Montréal, drones et « hommos hab »

Montréal, drones et « hommos hab »

Photo Hussam Chbaro

Je regarde le tas de « hommos hab » que j’avais mis la vielle dans le seul saladier que j’ai. La couleur a changé, ça devrait être bon signe. Je suis optimiste. Je suis à la lettre les conseils de mon amie Tina à Toronto pour essayer de réussir ma recette de « Balila from scratch ». Et maintenant, dans ma minuscule cuisine de Montréal, un nouvel élan s’est créé. La distance, le fait de devoir rechercher les recettes de famille, trouver les ingrédients éparpillés un peu aux quatre coins de la ville, ont renforcé mon identité en tant que libanaise aujourd’hui. Je m’explique. Depuis que mon exil m’a forcée, comme tellement de femmes avant moi et après moi, à recréer ce sentiment de bien-être, de sécurité, de chaleur pour mes enfants, surtout, mais aussi, car je suis une grande gourmande, j’ai été obligée d’essayer de recréer ces recettes que jamais je n’aurais tenté de cuisiner, car j’avais le chef Gaby à Beit Méry qui les préparaient ou ma mère qui me les envoyaient avec amour. Ici, non. On se lance. On est seuls. Pas le choix. Hop !
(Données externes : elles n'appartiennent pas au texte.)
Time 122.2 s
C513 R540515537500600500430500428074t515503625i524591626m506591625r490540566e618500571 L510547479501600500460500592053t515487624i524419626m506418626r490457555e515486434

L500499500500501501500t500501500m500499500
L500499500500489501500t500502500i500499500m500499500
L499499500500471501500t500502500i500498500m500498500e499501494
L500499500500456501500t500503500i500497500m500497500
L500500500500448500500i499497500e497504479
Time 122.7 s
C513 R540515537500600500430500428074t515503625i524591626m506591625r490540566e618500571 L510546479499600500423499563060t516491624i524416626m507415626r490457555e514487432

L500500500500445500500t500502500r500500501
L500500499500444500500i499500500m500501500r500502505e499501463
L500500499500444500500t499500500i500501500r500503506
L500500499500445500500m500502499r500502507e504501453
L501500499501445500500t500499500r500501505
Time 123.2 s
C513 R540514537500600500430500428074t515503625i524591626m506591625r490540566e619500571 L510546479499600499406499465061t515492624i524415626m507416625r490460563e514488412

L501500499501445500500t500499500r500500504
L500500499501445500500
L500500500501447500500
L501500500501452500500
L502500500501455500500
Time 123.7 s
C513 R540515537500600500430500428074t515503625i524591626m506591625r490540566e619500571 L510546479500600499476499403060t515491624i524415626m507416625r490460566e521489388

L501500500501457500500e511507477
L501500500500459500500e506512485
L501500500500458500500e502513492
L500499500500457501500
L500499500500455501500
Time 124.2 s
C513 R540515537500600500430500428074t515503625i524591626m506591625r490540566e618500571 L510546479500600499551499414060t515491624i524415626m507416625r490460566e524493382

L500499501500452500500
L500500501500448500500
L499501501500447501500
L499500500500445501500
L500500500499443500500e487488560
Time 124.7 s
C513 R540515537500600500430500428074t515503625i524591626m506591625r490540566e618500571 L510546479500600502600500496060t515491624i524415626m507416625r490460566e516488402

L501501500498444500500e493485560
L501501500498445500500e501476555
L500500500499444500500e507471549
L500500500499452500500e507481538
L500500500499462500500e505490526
La vie à Montréal est très difficile. Le confort n’existe pas et déjà, affronter le froid en soi est une épreuve pour ceux qui comme moi nageaient en décembre dans la mer. Le mental se forge et se renforce. Le temps accordé est précieux, il faut bien l’investir avec les bonnes personnes. Encore plus, la distance m’a rendue curieuse de découvrir les chansons libanaises. Je me retrouve en train d’émincer de la coriandre, bizarre et sans goût, sur la musique d’Adonis. Pour forcer ma recherche, je me trouve à découvrir Melhem Barakat et ses contemporains. Incontournable Fayrouz, mais surtout de nouveau, le génie de Ziad Rahbani. La question de l’identité libanaise me travaille, car comment la transmettre à mes enfants qui se sont adaptés déjà et facilement à une vie occidentale particulière.

Mais c’est quoi au juste l’identité libanaise aujourd’hui ? Loin de la nostalgie qui n’avance en rien ou bien de la surenchère du vécu. Tous on a vécu les guerres et encore, tous on a eu des déchirures. Tous on a eu des déceptions. Tous on a eu des problèmes de santé. Tous on a été se faire opérer seuls et on est rentré en bus, seuls. La distance est révélatrice. J’apprécie les personnes qui sont restées en contact. Celles que j’ai redécouvertes. Celles qui m’ont surprise par leur générosité. Ici, on est face à soi-même et c’est énorme.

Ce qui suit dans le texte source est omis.